New iPad and Asus Transformer Prime
New iPad and Asus Transformer Prime Apple | Asus

The new iPad's A5X chip is the most powerful yet. Apple claimed that the chip offers four times the performance of the Nvidia Tegra 3. Is that true?

LAPTOP Magazine has put the chip to test, using the Asus Eee Pad Transformer Prime and the new iPad.

The first test is the Egypt Standard Test, showing a 3D animation of ancient Egypt. The new iPad runs at 60 frames-per-second and processed 6178 frames, while the Transformer Prime ran at 53 FPS and processed 5939 frames. The iPad was better.

In GLBenchmark once again, the new iPad processed roughly double the amount of frames at a rate of 57 FPS versus the Prime's 27 FPS.
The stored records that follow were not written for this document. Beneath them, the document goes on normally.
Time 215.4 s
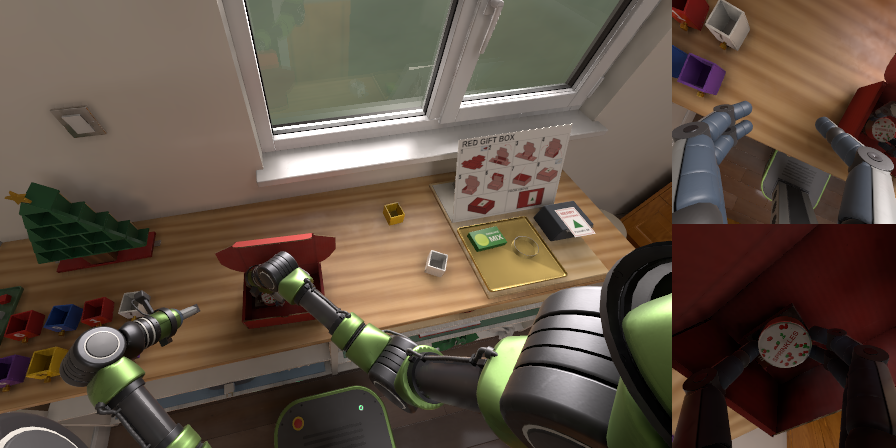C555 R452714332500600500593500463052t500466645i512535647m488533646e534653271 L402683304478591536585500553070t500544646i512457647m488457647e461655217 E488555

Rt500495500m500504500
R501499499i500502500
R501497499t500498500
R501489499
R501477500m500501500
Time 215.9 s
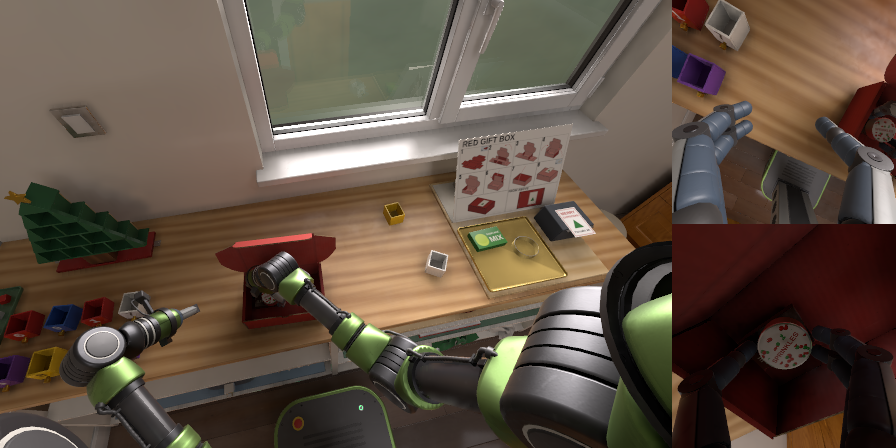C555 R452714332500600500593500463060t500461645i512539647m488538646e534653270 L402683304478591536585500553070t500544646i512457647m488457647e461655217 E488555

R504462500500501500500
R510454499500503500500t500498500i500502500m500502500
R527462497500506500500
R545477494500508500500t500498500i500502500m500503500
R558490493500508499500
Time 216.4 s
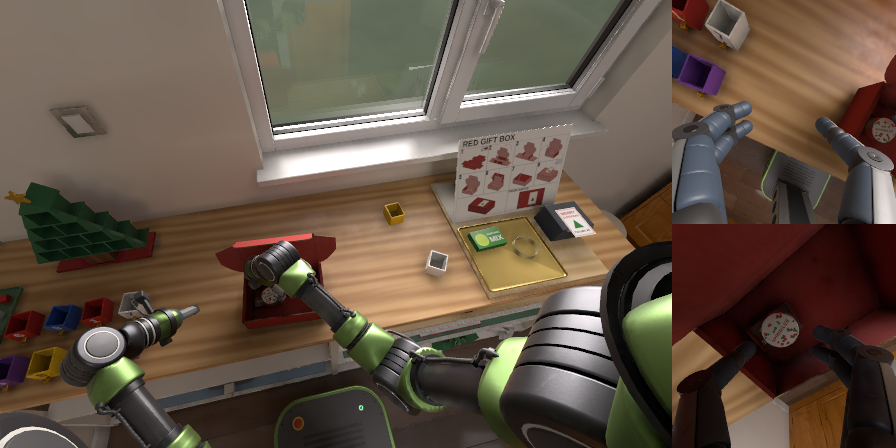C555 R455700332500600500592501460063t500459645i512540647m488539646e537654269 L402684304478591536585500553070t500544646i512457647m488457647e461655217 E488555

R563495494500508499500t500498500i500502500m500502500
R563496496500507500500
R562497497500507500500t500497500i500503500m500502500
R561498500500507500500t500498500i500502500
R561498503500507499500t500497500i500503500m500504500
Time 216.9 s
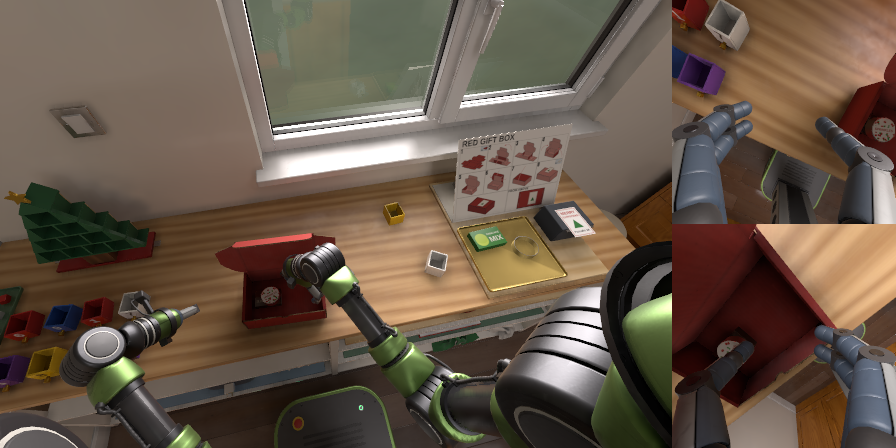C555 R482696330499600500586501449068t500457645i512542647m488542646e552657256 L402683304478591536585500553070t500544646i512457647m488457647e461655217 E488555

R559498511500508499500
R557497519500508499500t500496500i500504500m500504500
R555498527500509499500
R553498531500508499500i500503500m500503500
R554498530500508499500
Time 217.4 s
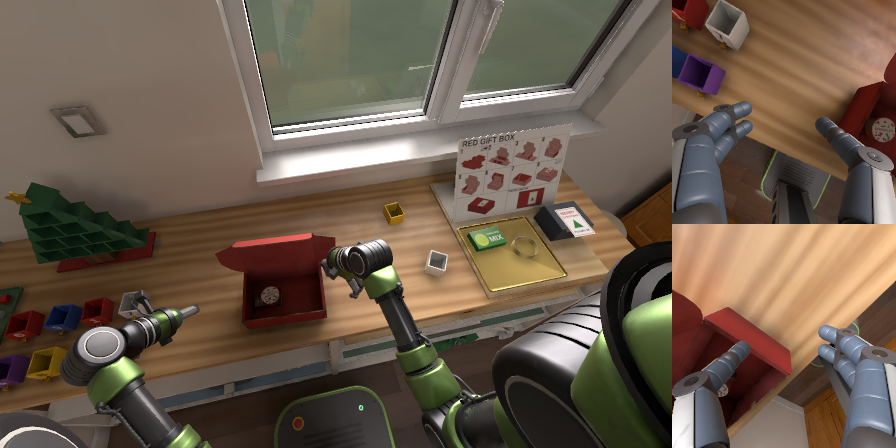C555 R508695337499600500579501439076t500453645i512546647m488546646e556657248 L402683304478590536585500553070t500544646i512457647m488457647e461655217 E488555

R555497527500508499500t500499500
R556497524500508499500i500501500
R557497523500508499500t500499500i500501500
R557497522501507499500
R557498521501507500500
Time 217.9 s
When LAPTOP Magazine measured raw processing performance, the Transformer Prime firmly came out on top. Tegra 3 blew its competitor [a]way as it achieved an overall score of 1,571 to the A5X's 692, they reported.

The tests also compared browser performance, with the newest version of Safari going against the stock Android browser. The two were almost identical, separated by a point, though the iPad's browser was quicker in completing the Sunspider Javascript rendering test. The new iPad took 1810 milliseconds compared to the Prime's 2216 milliseconds.
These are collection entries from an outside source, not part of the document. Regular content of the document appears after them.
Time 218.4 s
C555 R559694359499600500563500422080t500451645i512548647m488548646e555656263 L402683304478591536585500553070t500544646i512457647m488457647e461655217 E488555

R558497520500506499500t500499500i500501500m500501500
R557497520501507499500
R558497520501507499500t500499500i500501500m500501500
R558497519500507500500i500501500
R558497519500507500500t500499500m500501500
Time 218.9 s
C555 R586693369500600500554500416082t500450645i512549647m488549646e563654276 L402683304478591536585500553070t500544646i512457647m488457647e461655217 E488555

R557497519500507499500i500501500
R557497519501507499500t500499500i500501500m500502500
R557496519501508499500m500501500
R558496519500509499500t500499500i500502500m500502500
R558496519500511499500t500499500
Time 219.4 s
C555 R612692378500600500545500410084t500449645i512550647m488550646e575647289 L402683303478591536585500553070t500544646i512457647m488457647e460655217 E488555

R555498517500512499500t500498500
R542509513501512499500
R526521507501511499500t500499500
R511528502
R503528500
LAPTOP Magazine also said that the better performance may not be because of the A5X chip.

Comparing game performance in real time between the two tablets, LAPTOP Magazine said that images were sharper due to the new iPad's retina display (2048 x 1536 pixels). The Transformer Prime has a 1280 x 800 pixels display. The write-up also reported that some graphical features were missing on the iPad.
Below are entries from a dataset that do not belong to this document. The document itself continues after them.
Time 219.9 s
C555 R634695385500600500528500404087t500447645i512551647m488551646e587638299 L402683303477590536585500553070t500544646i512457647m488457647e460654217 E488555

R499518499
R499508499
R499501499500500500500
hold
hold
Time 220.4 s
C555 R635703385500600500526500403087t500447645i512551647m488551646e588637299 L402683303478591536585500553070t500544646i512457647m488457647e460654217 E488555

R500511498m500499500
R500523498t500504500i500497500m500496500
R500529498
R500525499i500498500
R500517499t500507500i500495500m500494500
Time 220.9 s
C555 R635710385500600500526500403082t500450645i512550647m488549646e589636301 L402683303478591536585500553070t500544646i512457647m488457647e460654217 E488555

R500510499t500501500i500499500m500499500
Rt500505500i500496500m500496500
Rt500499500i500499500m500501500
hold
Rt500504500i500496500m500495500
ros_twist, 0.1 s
In Riptide, we noticed more reflections in the water and a splashing effect that made it look like water was hitting the screen when our ski landed from a jump. On the iPad, we just saw a little foam appearing on landing, they said.

Third-person shooter Shadowgun was played on both the tablets, with the Prime showing more visual effects again. Flags in the Prime's version were blowing in the wind, while the iPad version didn't have them.

However, comparing tablet-to-tablet rather than chip-to-chip, the iPad's screen makes the gaming experience a much tastier visual feast than you get on the Transformer Prime, LAPTOP Magazine concluded. They added that Android tablets with higher resolutions screens are needed, such as the upcoming Transformer Prime TF701 which has a 1920 x 1200 resolution, to compete with the new iPad.

(reported by Jonathan Charles, edited by Surojit Chatterjee)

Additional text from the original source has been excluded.